- Battle of Dingle's Mill: Part of the American Civil War
| Date | April 9, 1865 |
| Location | Sumterville, South Carolina33°52′33″N 80°20′9″W﻿ / ﻿33.87583°N 80.33583°W |
| Result | Union victory |

Belligerents
- United States (Union): Confederate States

Commanders and leaders
- Edward E. Potter: Pierce M. B. Young

Units involved
- brigades: 20th SC Militia Regt & local volunteers

Strength
- 2700: 158

Casualties and losses
- 4 killed 20 wounded: 6 killed 7 wounded 2 captured

= Battle of Dingle's Mill =

Battle of the American Civil War

The Battle of Dingle's Mill was an American Civil War battle that took place near Sumterville, South Carolina.

==Background==
Major General Quincy A. Gillmore ordered a provisional division assembled under the command of Brigadier General Edward E. Potter. Potter was ordered to destroy the railroads in the area between Florence, Sumter, and Camden. The importance of the mission was pointedly made by Sherman's statement that "Those cars and locomotives should be destroyed if to do it costs you 500 men." Potter took command of the provisional division on April 1, 1865, at Georgetown. The division numbered 2,700 men composed of two infantry brigades and auxiliary troops.

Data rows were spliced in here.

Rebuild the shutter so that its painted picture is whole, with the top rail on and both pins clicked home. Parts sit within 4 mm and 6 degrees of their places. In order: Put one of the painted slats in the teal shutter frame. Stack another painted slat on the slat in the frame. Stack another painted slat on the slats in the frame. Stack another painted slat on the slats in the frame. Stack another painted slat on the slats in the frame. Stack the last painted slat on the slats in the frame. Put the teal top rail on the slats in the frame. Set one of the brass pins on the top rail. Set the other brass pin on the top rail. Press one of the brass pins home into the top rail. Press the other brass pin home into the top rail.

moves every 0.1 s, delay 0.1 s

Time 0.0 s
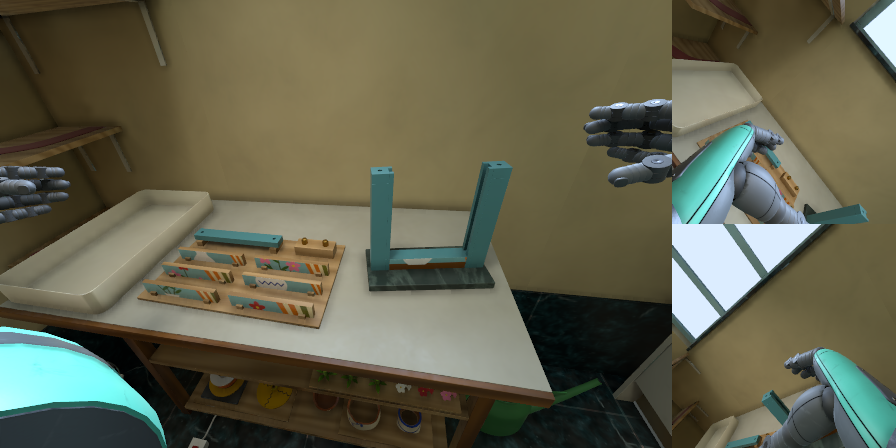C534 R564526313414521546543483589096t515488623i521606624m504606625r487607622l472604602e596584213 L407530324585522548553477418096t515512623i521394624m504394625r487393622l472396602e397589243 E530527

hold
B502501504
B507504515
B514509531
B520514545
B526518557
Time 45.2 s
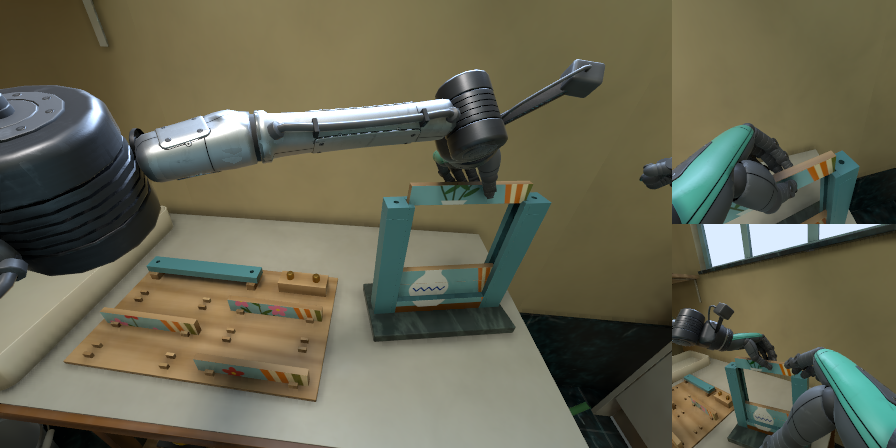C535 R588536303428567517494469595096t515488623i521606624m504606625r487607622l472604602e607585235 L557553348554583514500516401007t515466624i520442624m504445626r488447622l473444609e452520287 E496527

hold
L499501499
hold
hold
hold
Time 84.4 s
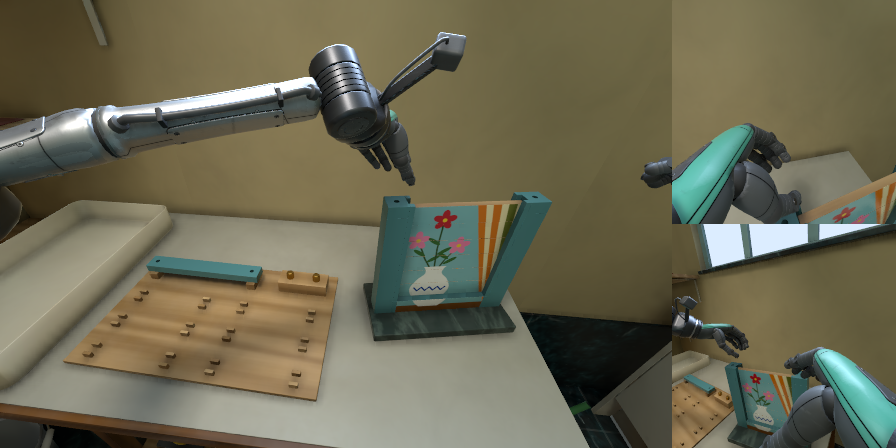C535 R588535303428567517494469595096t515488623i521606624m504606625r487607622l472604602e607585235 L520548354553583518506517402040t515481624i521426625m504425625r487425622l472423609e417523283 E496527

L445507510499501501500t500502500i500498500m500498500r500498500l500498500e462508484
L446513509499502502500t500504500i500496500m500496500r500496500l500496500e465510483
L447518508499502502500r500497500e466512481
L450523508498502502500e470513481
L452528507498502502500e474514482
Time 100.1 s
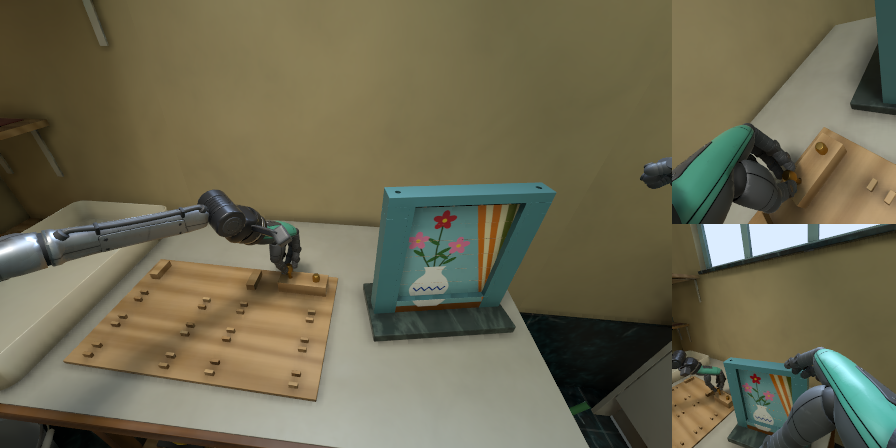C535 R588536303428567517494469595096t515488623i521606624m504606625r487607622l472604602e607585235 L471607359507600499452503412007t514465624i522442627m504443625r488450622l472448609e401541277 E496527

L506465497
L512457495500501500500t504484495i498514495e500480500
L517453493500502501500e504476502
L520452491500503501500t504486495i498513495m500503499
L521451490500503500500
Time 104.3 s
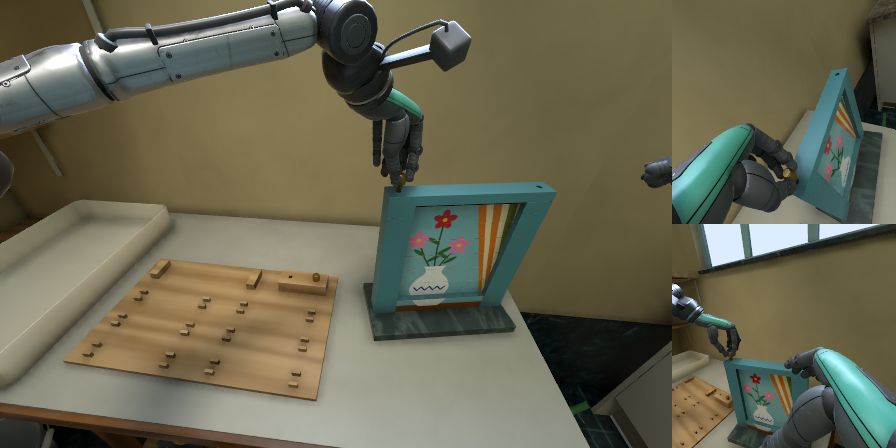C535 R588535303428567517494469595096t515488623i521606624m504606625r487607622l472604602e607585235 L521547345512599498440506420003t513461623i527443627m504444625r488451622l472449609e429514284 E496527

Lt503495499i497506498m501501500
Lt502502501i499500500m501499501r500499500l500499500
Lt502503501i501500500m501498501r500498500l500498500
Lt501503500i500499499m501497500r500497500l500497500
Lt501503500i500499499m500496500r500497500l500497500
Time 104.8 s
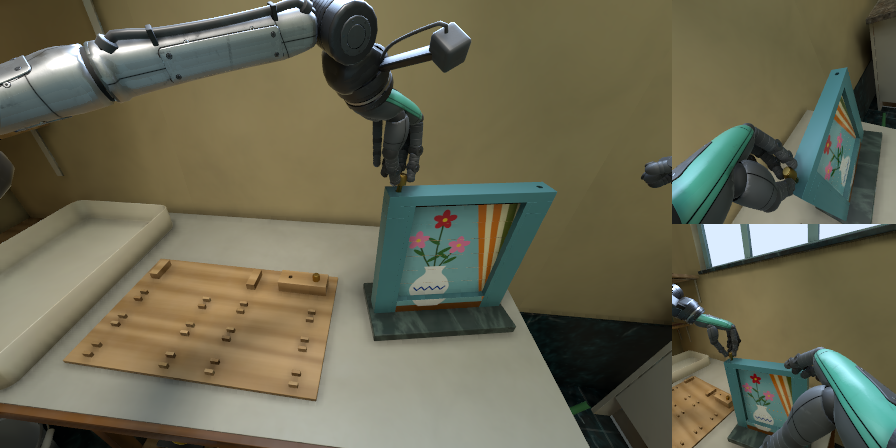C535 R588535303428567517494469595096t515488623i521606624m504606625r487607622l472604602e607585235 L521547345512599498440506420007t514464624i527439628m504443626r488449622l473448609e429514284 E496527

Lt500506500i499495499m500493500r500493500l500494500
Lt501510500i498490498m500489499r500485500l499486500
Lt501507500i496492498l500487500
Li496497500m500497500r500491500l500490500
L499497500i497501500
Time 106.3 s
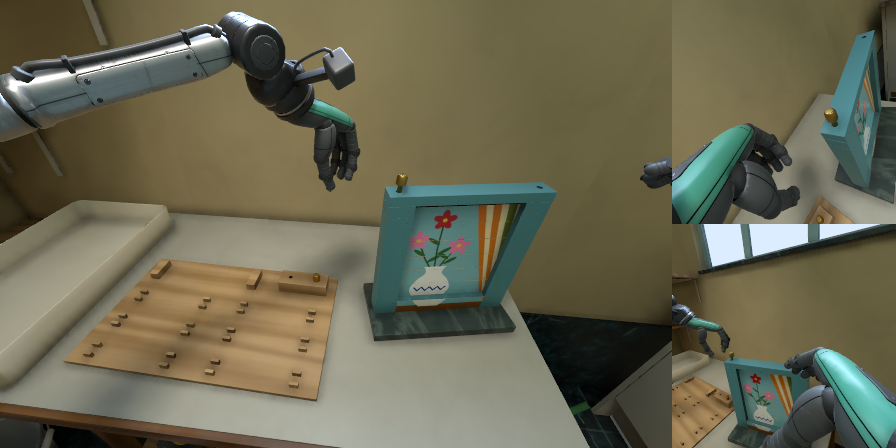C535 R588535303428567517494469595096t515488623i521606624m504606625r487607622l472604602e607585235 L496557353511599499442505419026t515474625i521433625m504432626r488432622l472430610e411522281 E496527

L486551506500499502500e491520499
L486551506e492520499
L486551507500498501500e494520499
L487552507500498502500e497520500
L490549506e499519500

The First Brigade commanded by Col. Philip P. Brown commander of the 157th N.Y consisted of:
- 157th New York Volunteer Infantry Regiment augmented by a detachment of the 56th N.Y. Veteran Volunteer Infantry
- 25th Ohio Veteran Volunteer Infantry
- 107th Ohio Volunteer Infantry

The Second Brigade, commanded by Col. Edward Needles Hallowell, commander of the 54th Massachusetts consisted of:
- 54th Massachusetts Volunteer Infantry
- 32nd Regiment United States Colored Troops
- 102nd Regiment United States Colored Troops

In addition small detachments of the 1st New York Engineers, 4th Massachusetts Cavalry and two guns of Battery B 3rd New York Artillery accompanied the two infantry brigades.

==Battle==
On Easter Day, April 9, 1865, the Battle of Dingle's Mill was fought 3 mi south of Sumter. At approximately three in the morning, General Edward E. Potter's army, called Potter's Raiders, came from the direction of Kingstree. They were joined by Col. Edward Needles Hallowell's troops, who had crossed the Pocotaligo River, throwing Colonel Presley's men across Turkey Creek. This put them north of the pond at Dingle's Mill.

Confederate militiamen, under the command of Col. James Fowler Pressley, dug in their heels behind meager breastworks and awaited the arrival of the Union forces. The two working pieces of artillery were commanded by Lt. William Alexander McQueen and a patient of Sumter hospital, Lt Pamerya, an artilleryman from New Orleans. A third piece of artillery was too rusted to work.

General Potter ordered Col. Hallowell to attack from the left and rear. The 54th was a part of this flanking column. Unable to reach the Rebels' position, the United States Colored Troops countermarched to where Colonel Brown's First Brigade was stationed on the main road. A Confederate volunteer remembered hearing "the church bells in town ringing for afternoon service" as the battle got underway. Hallowell's brigade reached their comrades a little after two in the afternoon.

Lt. McQueen was struck in the shoulder, incapacitating him, while Lt. Pamerya was killed by a minie ball in the forehead. The Confederate forces fell back toward Sumterville in the face of overwhelming odds. They made one more stand, but left the field of battle about six in the evening, ending the battle.

==Aftermath==
At about this same time, General Robert E. Lee was meeting with General Ulysses S. Grant at Appomattox Courthouse, 300 mi away. The Confederate force disbanded and returned to their homes after fighting the battle.

- Southern losses were six killed, seven wounded, two captured.
- Northern losses were four killed, twenty-three wounded.

One witness, W. H. Garland of Fernandina, Florida, claimed at least fifteen additional Northern forces were dead where they had crossed the swamp, and were buried in shallow graves which were dug up and robbed by camp followers of General Potter. After the battle, the camp followers also hanged Mr. Bee, an elderly Charleston gentleman who had fled to Sumter County from Charleston during the war. His home was located near what is now called Bee Street, probably east of Manning Avenue.